Did you know that Norway was just declared the happiest place in the world? According to the annual World Happiness Report, Norway beat out last year's first place winner Denmark for the 2017 designation as the world's happiest nation (155 nations were included in the survey). I found it interesting that, of the top ten happiest countries, seven are European, including all three Scandinavian nations (i.e., Norway, Denmark, and Sweden).
2017 World Happiness Report Top Ten Happiest Nations (see complete list here)
6) The Netherlands
8) New Zealand
*these two nations were tied for ninth place
Actually, for the five years in which the survey has been conducted (for some reason there was no report for 2014), the top ten happiest countries have remained pretty consistent (although Austria beat out New Zealand for a top ten spot in 2013). Only one New World nation, Canada, shows up in the top ten. In fact, the United States actually slipped from 13th to 14th place this year, and was below Costa Rica, which came in at 12th place.

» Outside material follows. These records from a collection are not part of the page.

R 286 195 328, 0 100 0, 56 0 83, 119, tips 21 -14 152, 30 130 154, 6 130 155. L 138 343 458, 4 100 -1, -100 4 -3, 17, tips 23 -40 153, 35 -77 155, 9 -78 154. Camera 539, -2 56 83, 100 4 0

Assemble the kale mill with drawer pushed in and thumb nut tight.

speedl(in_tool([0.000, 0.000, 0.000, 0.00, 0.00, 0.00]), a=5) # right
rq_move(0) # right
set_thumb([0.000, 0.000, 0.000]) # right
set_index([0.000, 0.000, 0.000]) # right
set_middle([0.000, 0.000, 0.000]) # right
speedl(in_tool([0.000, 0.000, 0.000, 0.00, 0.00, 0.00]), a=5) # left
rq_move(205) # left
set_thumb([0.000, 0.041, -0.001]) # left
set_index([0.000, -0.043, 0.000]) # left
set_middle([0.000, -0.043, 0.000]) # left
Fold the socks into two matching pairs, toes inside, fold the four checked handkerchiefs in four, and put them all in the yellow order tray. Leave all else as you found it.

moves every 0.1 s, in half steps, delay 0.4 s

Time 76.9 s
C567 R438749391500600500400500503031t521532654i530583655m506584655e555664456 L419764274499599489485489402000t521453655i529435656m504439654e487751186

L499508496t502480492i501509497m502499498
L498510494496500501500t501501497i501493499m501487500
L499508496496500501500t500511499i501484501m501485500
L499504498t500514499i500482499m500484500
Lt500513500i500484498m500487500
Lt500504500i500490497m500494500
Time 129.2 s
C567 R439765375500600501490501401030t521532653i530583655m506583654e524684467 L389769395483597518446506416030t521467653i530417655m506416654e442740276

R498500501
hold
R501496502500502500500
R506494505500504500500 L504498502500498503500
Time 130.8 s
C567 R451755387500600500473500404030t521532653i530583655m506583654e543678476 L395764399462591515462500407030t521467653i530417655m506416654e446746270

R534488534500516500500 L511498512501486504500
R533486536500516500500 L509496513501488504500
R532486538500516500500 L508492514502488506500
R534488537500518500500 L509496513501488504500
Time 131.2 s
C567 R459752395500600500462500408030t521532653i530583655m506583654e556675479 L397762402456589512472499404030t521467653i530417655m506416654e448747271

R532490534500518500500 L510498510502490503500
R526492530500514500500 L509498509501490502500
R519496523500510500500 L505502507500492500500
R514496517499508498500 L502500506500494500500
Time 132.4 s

So what makes Norway the happiest nation, and why does the United States fail to reach a top ten ranking? According to one article, while economic well-being is important, emotional health promoted by a strong sense of community may be even more critical. Another article states that the Nordic countries have generous social safety nets, reflecting their strong sense of community. Norway has a robust economy, but even though this declined slightly for 2017 due to a drop in oil prices, the nation's emotional and physical well-being put it at the top of the happiness list. Unfortunately, those of us in the United States do not seem to experience this same sense of community safety, which is reflected in our lower ranking.

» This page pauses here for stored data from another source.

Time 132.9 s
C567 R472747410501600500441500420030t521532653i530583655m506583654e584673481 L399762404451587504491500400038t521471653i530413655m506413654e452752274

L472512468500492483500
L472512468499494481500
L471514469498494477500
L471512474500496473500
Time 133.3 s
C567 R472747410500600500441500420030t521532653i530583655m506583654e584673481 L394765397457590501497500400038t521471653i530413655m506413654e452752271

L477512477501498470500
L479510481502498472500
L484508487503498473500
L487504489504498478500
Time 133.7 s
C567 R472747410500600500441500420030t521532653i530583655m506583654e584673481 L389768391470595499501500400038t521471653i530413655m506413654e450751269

I find it troubling that our nation is feeling unhappier than ever. And this information comes on the heels of the finding that life expectancy in the United States has declined for the first time since 1993. Perhaps if we focus more on the future and how we can work together to help ourselves as a nation rather than individually we will all be the better, and the happier, for it. After all, happy people tend to live longer and more satisfying lives, and there is nothing wrong with that!